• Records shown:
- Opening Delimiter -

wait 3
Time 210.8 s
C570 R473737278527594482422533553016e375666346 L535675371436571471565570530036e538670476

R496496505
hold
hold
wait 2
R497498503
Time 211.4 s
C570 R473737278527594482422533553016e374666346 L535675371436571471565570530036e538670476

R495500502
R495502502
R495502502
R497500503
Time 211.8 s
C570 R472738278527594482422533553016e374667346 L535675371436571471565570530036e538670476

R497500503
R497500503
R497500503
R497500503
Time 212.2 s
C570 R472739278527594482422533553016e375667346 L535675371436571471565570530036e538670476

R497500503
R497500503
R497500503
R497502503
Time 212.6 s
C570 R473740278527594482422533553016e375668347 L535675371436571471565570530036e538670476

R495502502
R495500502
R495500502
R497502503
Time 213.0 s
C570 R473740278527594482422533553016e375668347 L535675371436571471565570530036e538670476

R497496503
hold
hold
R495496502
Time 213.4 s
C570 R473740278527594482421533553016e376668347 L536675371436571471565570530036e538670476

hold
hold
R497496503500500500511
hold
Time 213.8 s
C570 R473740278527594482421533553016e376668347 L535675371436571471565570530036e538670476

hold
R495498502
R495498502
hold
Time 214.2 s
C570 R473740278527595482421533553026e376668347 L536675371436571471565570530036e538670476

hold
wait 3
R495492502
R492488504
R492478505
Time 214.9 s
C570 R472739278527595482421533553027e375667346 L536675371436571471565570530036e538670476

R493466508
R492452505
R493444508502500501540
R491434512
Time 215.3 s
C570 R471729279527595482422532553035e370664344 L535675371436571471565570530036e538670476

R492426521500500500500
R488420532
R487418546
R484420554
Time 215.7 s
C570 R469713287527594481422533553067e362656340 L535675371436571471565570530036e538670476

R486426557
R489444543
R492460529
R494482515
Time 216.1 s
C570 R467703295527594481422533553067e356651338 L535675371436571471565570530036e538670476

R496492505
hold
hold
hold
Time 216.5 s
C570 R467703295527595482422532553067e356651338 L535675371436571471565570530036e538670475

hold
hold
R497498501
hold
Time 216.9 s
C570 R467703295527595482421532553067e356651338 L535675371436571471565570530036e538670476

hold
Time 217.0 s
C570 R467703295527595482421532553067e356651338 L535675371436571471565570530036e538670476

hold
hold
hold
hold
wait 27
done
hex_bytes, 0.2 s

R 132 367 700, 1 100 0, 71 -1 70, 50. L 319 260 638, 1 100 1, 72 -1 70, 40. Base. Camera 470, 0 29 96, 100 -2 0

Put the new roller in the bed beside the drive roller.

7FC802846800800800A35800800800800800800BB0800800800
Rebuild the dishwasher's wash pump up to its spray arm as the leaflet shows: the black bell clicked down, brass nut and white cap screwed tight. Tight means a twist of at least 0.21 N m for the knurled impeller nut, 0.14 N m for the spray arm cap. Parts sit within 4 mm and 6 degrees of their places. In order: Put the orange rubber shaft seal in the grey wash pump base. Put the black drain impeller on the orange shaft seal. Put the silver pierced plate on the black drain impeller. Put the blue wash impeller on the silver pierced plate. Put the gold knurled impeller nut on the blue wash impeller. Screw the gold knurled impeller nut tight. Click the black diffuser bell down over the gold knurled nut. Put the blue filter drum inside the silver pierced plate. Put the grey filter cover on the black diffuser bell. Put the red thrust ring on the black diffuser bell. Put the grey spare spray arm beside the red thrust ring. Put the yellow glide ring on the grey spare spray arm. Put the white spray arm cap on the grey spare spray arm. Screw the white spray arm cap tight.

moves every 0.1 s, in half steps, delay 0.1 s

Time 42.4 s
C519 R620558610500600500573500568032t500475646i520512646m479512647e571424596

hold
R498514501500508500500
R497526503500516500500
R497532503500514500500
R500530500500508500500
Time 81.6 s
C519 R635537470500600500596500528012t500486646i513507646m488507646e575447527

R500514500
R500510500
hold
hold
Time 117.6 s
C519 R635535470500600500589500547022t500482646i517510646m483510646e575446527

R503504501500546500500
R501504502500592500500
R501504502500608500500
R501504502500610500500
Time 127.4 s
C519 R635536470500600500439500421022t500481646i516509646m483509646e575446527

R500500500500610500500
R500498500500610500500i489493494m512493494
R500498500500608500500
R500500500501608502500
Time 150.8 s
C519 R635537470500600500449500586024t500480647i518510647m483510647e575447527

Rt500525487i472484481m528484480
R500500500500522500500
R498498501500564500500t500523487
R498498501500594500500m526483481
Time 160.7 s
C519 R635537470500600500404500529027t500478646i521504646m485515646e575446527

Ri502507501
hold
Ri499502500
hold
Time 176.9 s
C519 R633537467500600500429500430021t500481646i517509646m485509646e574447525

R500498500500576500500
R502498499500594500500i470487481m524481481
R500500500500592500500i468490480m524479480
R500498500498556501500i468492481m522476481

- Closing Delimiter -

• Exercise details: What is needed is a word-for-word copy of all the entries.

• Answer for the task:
wait 3
Time 210.8 s
C570 R473737278527594482422533553016e375666346 L535675371436571471565570530036e538670476

R496496505
hold
hold
wait 2
R497498503
Time 211.4 s
C570 R473737278527594482422533553016e374666346 L535675371436571471565570530036e538670476

R495500502
R495502502
R495502502
R497500503
Time 211.8 s
C570 R472738278527594482422533553016e374667346 L535675371436571471565570530036e538670476

R497500503
R497500503
R497500503
R497500503
Time 212.2 s
C570 R472739278527594482422533553016e375667346 L535675371436571471565570530036e538670476

R497500503
R497500503
R497500503
R497502503
Time 212.6 s
C570 R473740278527594482422533553016e375668347 L535675371436571471565570530036e538670476

R495502502
R495500502
R495500502
R497502503
Time 213.0 s
C570 R473740278527594482422533553016e375668347 L535675371436571471565570530036e538670476

R497496503
hold
hold
R495496502
Time 213.4 s
C570 R473740278527594482421533553016e376668347 L536675371436571471565570530036e538670476

hold
hold
R497496503500500500511
hold
Time 213.8 s
C570 R473740278527594482421533553016e376668347 L535675371436571471565570530036e538670476

hold
R495498502
R495498502
hold
Time 214.2 s
C570 R473740278527595482421533553026e376668347 L536675371436571471565570530036e538670476

hold
wait 3
R495492502
R492488504
R492478505
Time 214.9 s
C570 R472739278527595482421533553027e375667346 L536675371436571471565570530036e538670476

R493466508
R492452505
R493444508502500501540
R491434512
Time 215.3 s
C570 R471729279527595482422532553035e370664344 L535675371436571471565570530036e538670476

R492426521500500500500
R488420532
R487418546
R484420554
Time 215.7 s
C570 R469713287527594481422533553067e362656340 L535675371436571471565570530036e538670476

R486426557
R489444543
R492460529
R494482515
Time 216.1 s
C570 R467703295527594481422533553067e356651338 L535675371436571471565570530036e538670476

R496492505
hold
hold
hold
Time 216.5 s
C570 R467703295527595482422532553067e356651338 L535675371436571471565570530036e538670475

hold
hold
R497498501
hold
Time 216.9 s
C570 R467703295527595482421532553067e356651338 L535675371436571471565570530036e538670476

hold
Time 217.0 s
C570 R467703295527595482421532553067e356651338 L535675371436571471565570530036e538670476

hold
hold
hold
hold
wait 27
done
hex_bytes, 0.2 s

R 132 367 700, 1 100 0, 71 -1 70, 50. L 319 260 638, 1 100 1, 72 -1 70, 40. Base. Camera 470, 0 29 96, 100 -2 0

Put the new roller in the bed beside the drive roller.

7FC802846800800800A35800800800800800800BB0800800800
Rebuild the dishwasher's wash pump up to its spray arm as the leaflet shows: the black bell clicked down, brass nut and white cap screwed tight. Tight means a twist of at least 0.21 N m for the knurled impeller nut, 0.14 N m for the spray arm cap. Parts sit within 4 mm and 6 degrees of their places. In order: Put the orange rubber shaft seal in the grey wash pump base. Put the black drain impeller on the orange shaft seal. Put the silver pierced plate on the black drain impeller. Put the blue wash impeller on the silver pierced plate. Put the gold knurled impeller nut on the blue wash impeller. Screw the gold knurled impeller nut tight. Click the black diffuser bell down over the gold knurled nut. Put the blue filter drum inside the silver pierced plate. Put the grey filter cover on the black diffuser bell. Put the red thrust ring on the black diffuser bell. Put the grey spare spray arm beside the red thrust ring. Put the yellow glide ring on the grey spare spray arm. Put the white spray arm cap on the grey spare spray arm. Screw the white spray arm cap tight.

moves every 0.1 s, in half steps, delay 0.1 s

Time 42.4 s
C519 R620558610500600500573500568032t500475646i520512646m479512647e571424596

hold
R498514501500508500500
R497526503500516500500
R497532503500514500500
R500530500500508500500
Time 81.6 s
C519 R635537470500600500596500528012t500486646i513507646m488507646e575447527

R500514500
R500510500
hold
hold
Time 117.6 s
C519 R635535470500600500589500547022t500482646i517510646m483510646e575446527

R503504501500546500500
R501504502500592500500
R501504502500608500500
R501504502500610500500
Time 127.4 s
C519 R635536470500600500439500421022t500481646i516509646m483509646e575446527

R500500500500610500500
R500498500500610500500i489493494m512493494
R500498500500608500500
R500500500501608502500
Time 150.8 s
C519 R635537470500600500449500586024t500480647i518510647m483510647e575447527

Rt500525487i472484481m528484480
R500500500500522500500
R498498501500564500500t500523487
R498498501500594500500m526483481
Time 160.7 s
C519 R635537470500600500404500529027t500478646i521504646m485515646e575446527

Ri502507501
hold
Ri499502500
hold
Time 176.9 s
C519 R633537467500600500429500430021t500481646i517509646m485509646e574447525

R500498500500576500500
R502498499500594500500i470487481m524481481
R500500500500592500500i468490480m524479480
R500498500498556501500i468492481m522476481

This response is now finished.